Governo amplia alcance do Vale-Cultura

O governo ampliou o alcance do Vale-Cultura, benefício mensal de R$ 50 para a aquisição de bens culturais por parte de trabalhadores que recebam até cinco salários mínimos.

Agora, todas as empresas poderão oferecer a seus funcionários o vale, uma das principais bandeiras da gestão Marta Suplicy no Ministério da Cultura (MinC), com entrada em vigor inicialmente prometida para o fim deste semestre e agora programada para agosto. A alteração faz parte de uma medida provisória publicada ontem, no Diário Oficial da União.

Celebrada por produtores culturais, a norma já enfrenta resistência nas entidades que reúnem micro e pequenos empresários, categorias que não terão incentivo fiscal para entrar no programa –ao contrário das empresas de lucro real. Sem essa dedução, elas deixam de ter estímulo real para aderir à iniciativa (às duas classes, o MinC propõe apenas que os R$ 50 do vale não sejam tributados).

Já o modelo desenhado para os chamados estabelecimentos de lucro real é mais generoso: eles podem destinar ao Vale-Cultura até 1% do Imposto de Renda devido. A isenção fiscal (ou seja, o governo) financia R$ 45 do benefício, e os R$ 5 restantes ficam a cargo do trabalhador ou da empresa.

“Não vai pegar”, decreta Ercílio Santinoni, presidente da Confederação Nacional das Micro e Pequenas Empresas e dos Empreendedores Individuais (Conampe). “O pequeno empresário já vive todo atrapalhado. E o programa não tem vantagem nenhuma para nós, simplesmente aumentará a nossa despesa. Se não for obrigatório, ninguém vai aderir.”

“Acho a ideia do Vale-Cultura interessante, mas, desta forma, será apenas mais um custo para a microempresa, ou seja, é péssimo, porque nós já somos os que mais pagam tributos”, avalia José Tarcísio, presidente da Confederação Nacional das Microempresas e Empresas de Pequeno Porte (Comicro).

Apenas trabalhadores de empresas que aderirem ao programa terão acesso ao benefício. “Por isso, esse é um tema que já está entrando nas negociações coletivas de entidades trabalhistas”, afirma Marta Suplicy.

FAZENDA E MINC

Um acordo entre os ministérios da Cultura e da Fazenda inseriu no Vale-Cultura empresas de lucro presumido –que faturam menos de R$ 45 milhões por ano– e aquelas que integram o Simples (Sistema Integrado de Imposto e Contribuições das Microempresas e das Empresas de Pequeno Porte).
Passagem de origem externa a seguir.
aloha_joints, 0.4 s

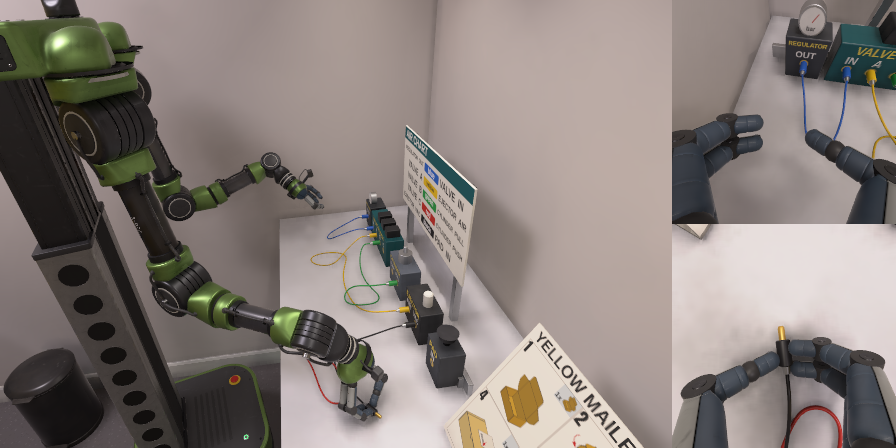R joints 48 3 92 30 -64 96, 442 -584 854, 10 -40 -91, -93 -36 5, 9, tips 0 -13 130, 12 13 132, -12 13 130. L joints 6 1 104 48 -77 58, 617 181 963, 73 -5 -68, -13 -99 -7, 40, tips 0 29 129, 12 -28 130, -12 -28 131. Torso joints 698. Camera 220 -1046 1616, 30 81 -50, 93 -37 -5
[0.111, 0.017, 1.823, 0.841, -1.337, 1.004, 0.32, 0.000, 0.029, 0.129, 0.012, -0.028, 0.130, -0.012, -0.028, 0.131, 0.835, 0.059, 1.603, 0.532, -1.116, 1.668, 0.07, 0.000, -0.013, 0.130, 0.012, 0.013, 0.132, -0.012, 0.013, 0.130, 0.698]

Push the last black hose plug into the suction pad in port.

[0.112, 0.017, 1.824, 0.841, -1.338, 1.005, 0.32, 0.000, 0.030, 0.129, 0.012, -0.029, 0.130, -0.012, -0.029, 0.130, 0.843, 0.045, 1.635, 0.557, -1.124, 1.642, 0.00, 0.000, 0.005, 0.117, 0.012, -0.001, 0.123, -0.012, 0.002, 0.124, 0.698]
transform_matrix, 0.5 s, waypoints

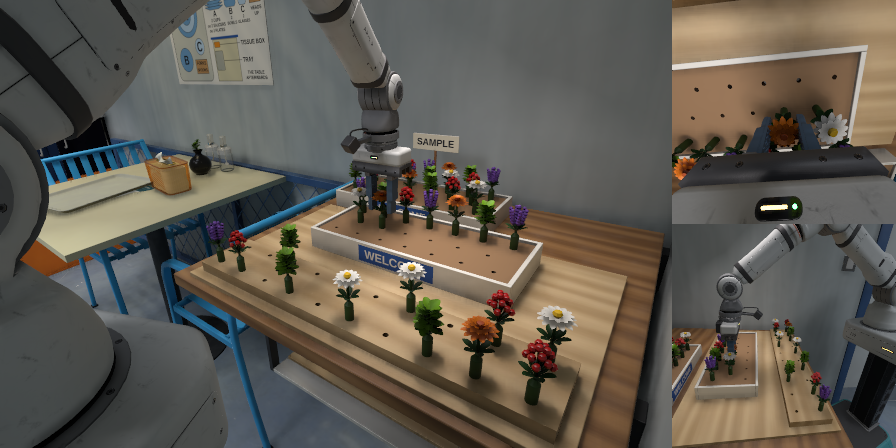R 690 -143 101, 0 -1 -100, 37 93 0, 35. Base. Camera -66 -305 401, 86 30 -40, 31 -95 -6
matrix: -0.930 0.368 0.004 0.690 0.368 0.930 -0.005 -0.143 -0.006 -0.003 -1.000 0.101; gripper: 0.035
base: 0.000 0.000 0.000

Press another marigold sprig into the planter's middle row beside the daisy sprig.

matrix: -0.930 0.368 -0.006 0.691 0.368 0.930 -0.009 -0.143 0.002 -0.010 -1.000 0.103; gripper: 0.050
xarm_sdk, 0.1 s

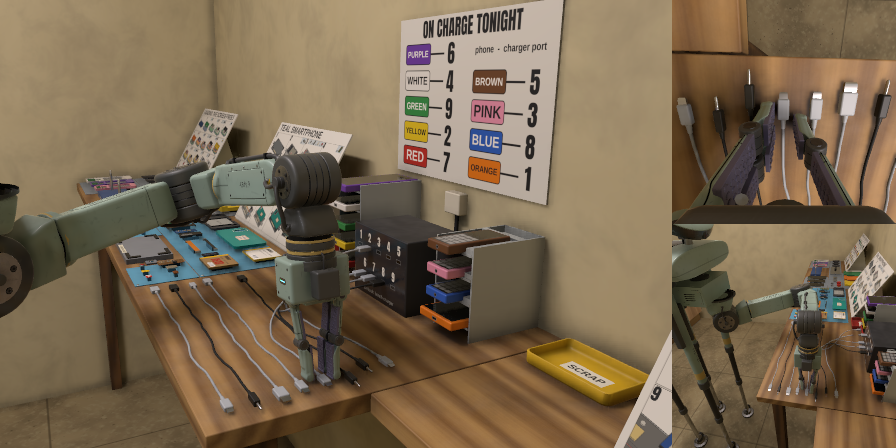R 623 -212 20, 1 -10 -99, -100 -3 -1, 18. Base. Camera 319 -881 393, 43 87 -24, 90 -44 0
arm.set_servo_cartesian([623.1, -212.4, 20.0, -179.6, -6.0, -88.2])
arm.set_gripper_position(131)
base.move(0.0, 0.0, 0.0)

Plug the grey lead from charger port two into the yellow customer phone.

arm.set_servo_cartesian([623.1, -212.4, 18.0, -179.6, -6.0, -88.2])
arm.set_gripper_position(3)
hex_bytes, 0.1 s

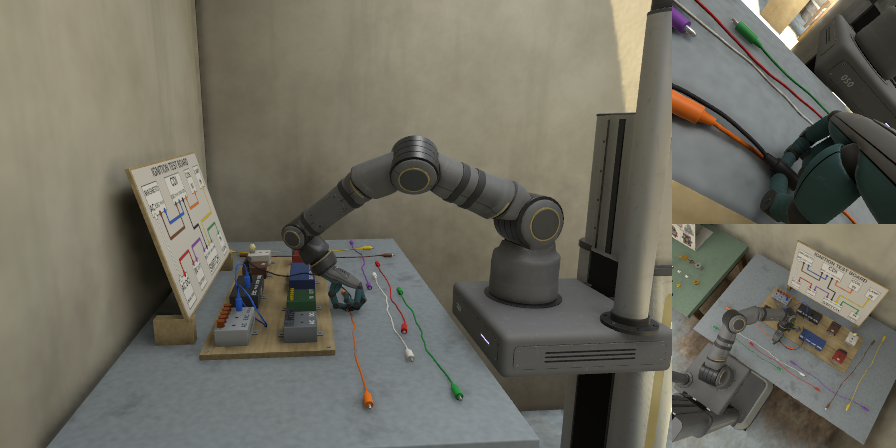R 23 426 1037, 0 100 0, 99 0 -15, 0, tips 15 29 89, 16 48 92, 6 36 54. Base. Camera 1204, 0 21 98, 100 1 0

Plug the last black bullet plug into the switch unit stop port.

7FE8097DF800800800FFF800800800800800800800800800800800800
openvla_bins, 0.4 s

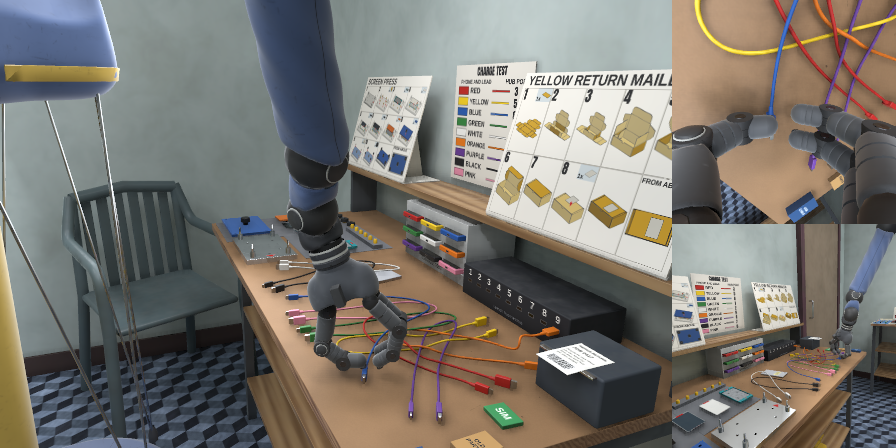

Até a publicação da medida provisória de ontem, só empresas de lucro real estavam no radar do programa.

A inclusão das duas novas categorias alarga o escopo do Vale-Cultura -de 18,8 milhões para 42 milhões de beneficiários em potencial, segundo cálculos do MinC. Com isso, a projeção do montante injetado na economia pelo programa também foi encorpada, passando de cerca de R$ 7 bilhões para R$ 25 bilhões anuais.

O incentivo fiscal do Vale-Cultura não vai competir com os recursos da Lei Rouanet, estipulados em R$ 1,7 bilhão para 2013. “Não vamos concorrer nem com ela, nem com a Lei do Audiovisual ou a do Esporte”, explica a ministra, listando outros modelos de uso de verbas incentivadas.

MAIOR DO QUE A ROUANET

Para o diretor do Instituto Itaú Cultural, Eduardo Saron, a previsão de recursos para programa é expressiva. “Mesmo que apenas 10% se cumpra [R$ 2 bilhões dos R$ 25 bi divulgados], será muito mais do que o sistema recebe via Lei Rouanet.”

Para evitar fraudes, como o uso do vale na compra de sabão em pó ou chocolate, estabelecimentos como supermercados e lojas de departamento não serão credenciados pelo programa. O cadastro terá apenas empresas estritamente culturais, como livrarias, teatros, cinemas, lojas de música etc.

“A exceção serão as bancas de jornais, porque têm grande capilaridade no território brasileiro, apesar de haver o risco de fraude”, reconhece Henilton Menezes, secretário de Fomento e Incentivo à Cultura do MinC.

Além de ingressos para shows, peças, filmes e museus, o Vale-Cultura permitirá ao trabalhador adquirir instrumentos musicais, livros em papel e digitais, CDs e arquivos de mp3, DVDs e revistas, em lojas físicas ou via internet –uma maneira de contornar a escassez de estabelecimentos culturais fora das capitais brasileiras, conforme ilustra o quadro acima.

De acordo com um estudo da Fundação Perseu Abramo, 91% dos municípios brasileiros não têm cinema, 79% não possuem teatros ou salas de espetáculo, 70% não contam com centros culturais e apenas 28% dispõem de ao menos uma livraria.